Deliverable 2.7 details all testing sites and dates: Stara Zagora, Bulgaria (11.11.2019 – 15.11.2019; a further test was conducted on 31.05.2021-04.06.2021”); Greece (19.07.2021 – 24.07.2021 and 27.07.2021 – 30.07.2021); French Guiana (04.10.2021 – 15.10.2021); and Finland (24.1.2022 – 28.1.2022).

Main Issues

The project is clearly meant to primarily benefit border guards: “The FOLDOUT platform will assist border guards by providing prompt detection of illegal activity at borders and trace the movement and routes prior to arrival in border areas. (…) FOLDOUT will make the tasks of Border Guards simpler and faster by combining events from various sensors (…)” — and yet, in the Dissemination and Communication Plan (D11.3) the slogan is “Through foliage detection for EU citizens safety”.
The project’s main page claims that “FOLDOUT delivers technical solutions that are in-line with EU Legal-Ethical-Privacy rules and regulations. Technology impact assessment anticipates legal and privacy concerns. The collection, processing and production of the data are compliant with GDPR”, but provides scant public evidence concerning the details of any of these checks — as, even two whole years after completion, only six project deliverables are available to the public (and only a couple concerns privacy and ethics considerations).

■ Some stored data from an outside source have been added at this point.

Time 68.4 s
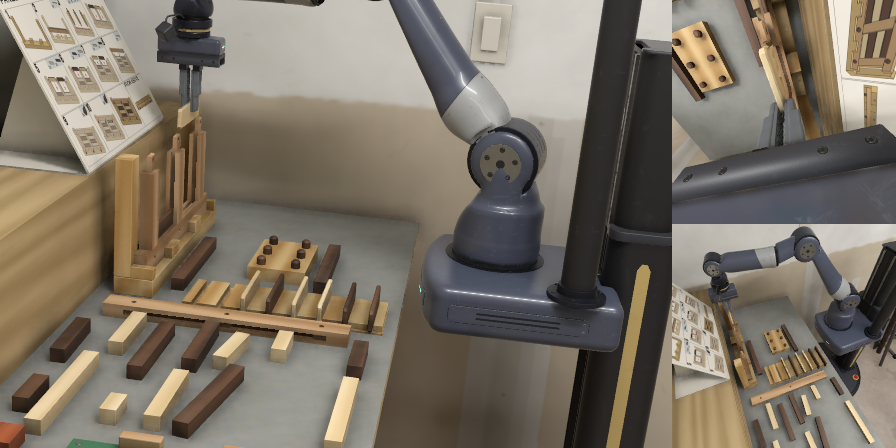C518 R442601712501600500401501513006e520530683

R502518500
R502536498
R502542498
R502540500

Also, D11.3 clearly marks the development of innovative technologies (and therefore the driving role of innovation) as the utmost priority, thus satisfying pillars of EU border security policy such as “Showcasing Europe’s leadership in security technologies” and “Creating a European Border Surveillance Technology with growth potential”. And yet (or consequently, actually), “FOLDOUT has already been presented at 17 EU/International security events and dissemination material in the form of presentations (virtual or real) combined with website, posters, flyers, videos produced and distributed”.

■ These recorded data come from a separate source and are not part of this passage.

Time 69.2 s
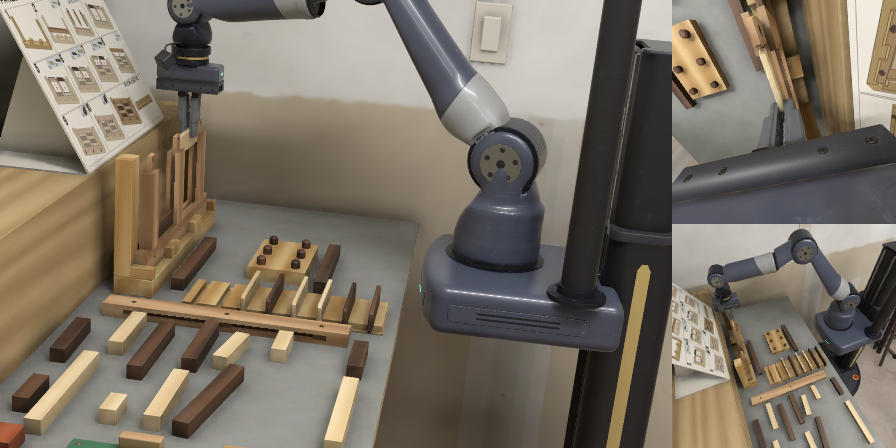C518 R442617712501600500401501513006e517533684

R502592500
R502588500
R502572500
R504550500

A “privacy impact assessment of the project outcomes” (which considers “algorithmic fairness”, even though only as a GDPR requirement, D3.4) and some “ethical guidelines” (D3.5) are provided among the few above-mentioned deliverables on Cordis.
They can however hardly be enough to address all issues arising from such an invasive surveillance apparatus — and are certainly not enough in terms of providing actual transparency on its operations and impact.

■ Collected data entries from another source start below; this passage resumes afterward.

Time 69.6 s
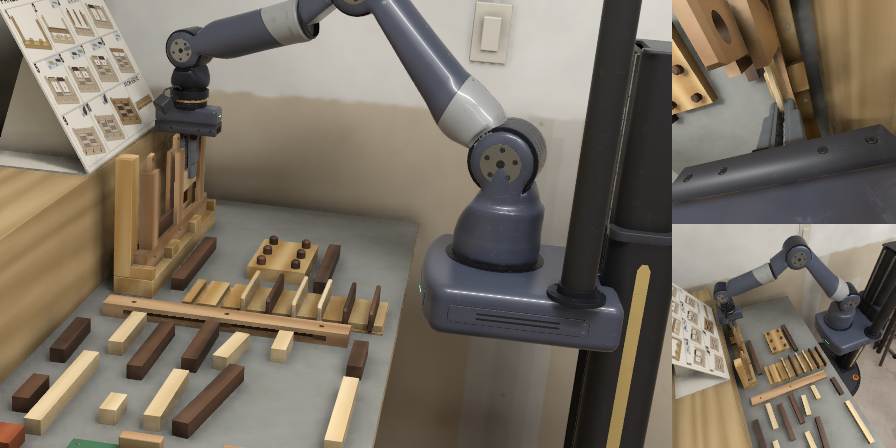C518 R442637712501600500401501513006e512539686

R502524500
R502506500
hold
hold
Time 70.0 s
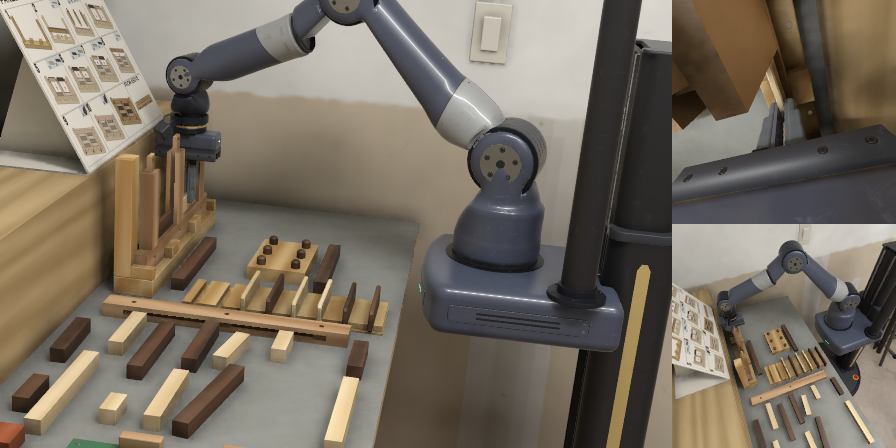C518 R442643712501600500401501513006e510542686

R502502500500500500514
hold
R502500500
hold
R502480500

Interestingly, D3.5 asks an uncomfortable question: what happens if the system ends up in the wrong hands, and is used by criminals?
The same deliverable then illustrates the societal impact and risks derived from the use of FOLDOUT. For example, it may infringe on freedom of movement: “The technologies such as those used in FOLDOUT provide the means to monitor and categorize those who move, and even create ‘soft checkpoints’ away from critical areas such as border crossings (Razac, 2009). These soft checkpoints can not only limit the freedom of movement in areas where it should prevail but can also have other social impacts in human rights due to function creep”.
“Autonomy” may also be affected, as well as “justice” (and therefore fairness).